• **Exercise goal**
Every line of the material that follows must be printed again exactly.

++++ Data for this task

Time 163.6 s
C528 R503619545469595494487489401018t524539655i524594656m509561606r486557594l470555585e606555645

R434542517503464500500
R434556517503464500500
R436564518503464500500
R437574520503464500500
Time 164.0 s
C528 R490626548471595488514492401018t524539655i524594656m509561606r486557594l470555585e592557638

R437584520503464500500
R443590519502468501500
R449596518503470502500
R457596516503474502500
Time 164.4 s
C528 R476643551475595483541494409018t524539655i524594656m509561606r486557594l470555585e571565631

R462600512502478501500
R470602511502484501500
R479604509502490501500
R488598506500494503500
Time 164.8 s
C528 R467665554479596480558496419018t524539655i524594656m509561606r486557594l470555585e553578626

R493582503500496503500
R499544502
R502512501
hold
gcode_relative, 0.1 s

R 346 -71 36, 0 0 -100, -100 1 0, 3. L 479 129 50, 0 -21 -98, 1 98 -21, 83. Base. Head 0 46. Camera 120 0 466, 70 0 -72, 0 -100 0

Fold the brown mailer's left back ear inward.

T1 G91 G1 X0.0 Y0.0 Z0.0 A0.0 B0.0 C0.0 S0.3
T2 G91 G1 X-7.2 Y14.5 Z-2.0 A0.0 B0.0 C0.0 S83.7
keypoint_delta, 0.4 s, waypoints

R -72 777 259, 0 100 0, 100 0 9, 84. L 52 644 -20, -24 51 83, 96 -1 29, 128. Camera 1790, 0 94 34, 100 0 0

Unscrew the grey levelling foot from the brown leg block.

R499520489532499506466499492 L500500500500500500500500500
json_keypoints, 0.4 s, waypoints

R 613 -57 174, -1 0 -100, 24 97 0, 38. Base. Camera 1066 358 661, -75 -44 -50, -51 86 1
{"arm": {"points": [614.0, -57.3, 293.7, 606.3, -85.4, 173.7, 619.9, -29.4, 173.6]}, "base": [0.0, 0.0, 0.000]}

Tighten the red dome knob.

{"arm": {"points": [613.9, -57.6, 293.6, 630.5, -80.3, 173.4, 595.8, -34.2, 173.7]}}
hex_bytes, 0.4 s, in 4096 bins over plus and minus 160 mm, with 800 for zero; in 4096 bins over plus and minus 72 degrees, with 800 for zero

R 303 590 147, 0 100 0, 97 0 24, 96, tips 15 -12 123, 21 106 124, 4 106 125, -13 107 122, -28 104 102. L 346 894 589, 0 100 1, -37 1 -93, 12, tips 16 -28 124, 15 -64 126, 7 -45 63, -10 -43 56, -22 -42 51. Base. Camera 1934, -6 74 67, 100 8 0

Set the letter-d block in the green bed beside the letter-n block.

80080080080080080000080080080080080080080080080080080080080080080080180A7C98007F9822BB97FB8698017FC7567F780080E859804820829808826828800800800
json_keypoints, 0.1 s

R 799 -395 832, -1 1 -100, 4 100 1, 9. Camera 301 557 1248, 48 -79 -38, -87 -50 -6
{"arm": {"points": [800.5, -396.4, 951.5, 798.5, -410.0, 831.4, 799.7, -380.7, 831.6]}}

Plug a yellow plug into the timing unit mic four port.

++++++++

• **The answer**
Time 163.6 s
C528 R503619545469595494487489401018t524539655i524594656m509561606r486557594l470555585e606555645

R434542517503464500500
R434556517503464500500
R436564518503464500500
R437574520503464500500
Time 164.0 s
C528 R490626548471595488514492401018t524539655i524594656m509561606r486557594l470555585e592557638

R437584520503464500500
R443590519502468501500
R449596518503470502500
R457596516503474502500
Time 164.4 s
C528 R476643551475595483541494409018t524539655i524594656m509561606r486557594l470555585e571565631

R462600512502478501500
R470602511502484501500
R479604509502490501500
R488598506500494503500
Time 164.8 s
C528 R467665554479596480558496419018t524539655i524594656m509561606r486557594l470555585e553578626

R493582503500496503500
R499544502
R502512501
hold
gcode_relative, 0.1 s

R 346 -71 36, 0 0 -100, -100 1 0, 3. L 479 129 50, 0 -21 -98, 1 98 -21, 83. Base. Head 0 46. Camera 120 0 466, 70 0 -72, 0 -100 0

Fold the brown mailer's left back ear inward.

T1 G91 G1 X0.0 Y0.0 Z0.0 A0.0 B0.0 C0.0 S0.3
T2 G91 G1 X-7.2 Y14.5 Z-2.0 A0.0 B0.0 C0.0 S83.7
keypoint_delta, 0.4 s, waypoints

R -72 777 259, 0 100 0, 100 0 9, 84. L 52 644 -20, -24 51 83, 96 -1 29, 128. Camera 1790, 0 94 34, 100 0 0

Unscrew the grey levelling foot from the brown leg block.

R499520489532499506466499492 L500500500500500500500500500
json_keypoints, 0.4 s, waypoints

R 613 -57 174, -1 0 -100, 24 97 0, 38. Base. Camera 1066 358 661, -75 -44 -50, -51 86 1
{"arm": {"points": [614.0, -57.3, 293.7, 606.3, -85.4, 173.7, 619.9, -29.4, 173.6]}, "base": [0.0, 0.0, 0.000]}

Tighten the red dome knob.

{"arm": {"points": [613.9, -57.6, 293.6, 630.5, -80.3, 173.4, 595.8, -34.2, 173.7]}}
hex_bytes, 0.4 s, in 4096 bins over plus and minus 160 mm, with 800 for zero; in 4096 bins over plus and minus 72 degrees, with 800 for zero

R 303 590 147, 0 100 0, 97 0 24, 96, tips 15 -12 123, 21 106 124, 4 106 125, -13 107 122, -28 104 102. L 346 894 589, 0 100 1, -37 1 -93, 12, tips 16 -28 124, 15 -64 126, 7 -45 63, -10 -43 56, -22 -42 51. Base. Camera 1934, -6 74 67, 100 8 0

Set the letter-d block in the green bed beside the letter-n block.

80080080080080080000080080080080080080080080080080080080080080080080180A7C98007F9822BB97FB8698017FC7567F780080E859804820829808826828800800800
json_keypoints, 0.1 s

R 799 -395 832, -1 1 -100, 4 100 1, 9. Camera 301 557 1248, 48 -79 -38, -87 -50 -6
{"arm": {"points": [800.5, -396.4, 951.5, 798.5, -410.0, 831.4, 799.7, -380.7, 831.6]}}

Plug a yellow plug into the timing unit mic four port.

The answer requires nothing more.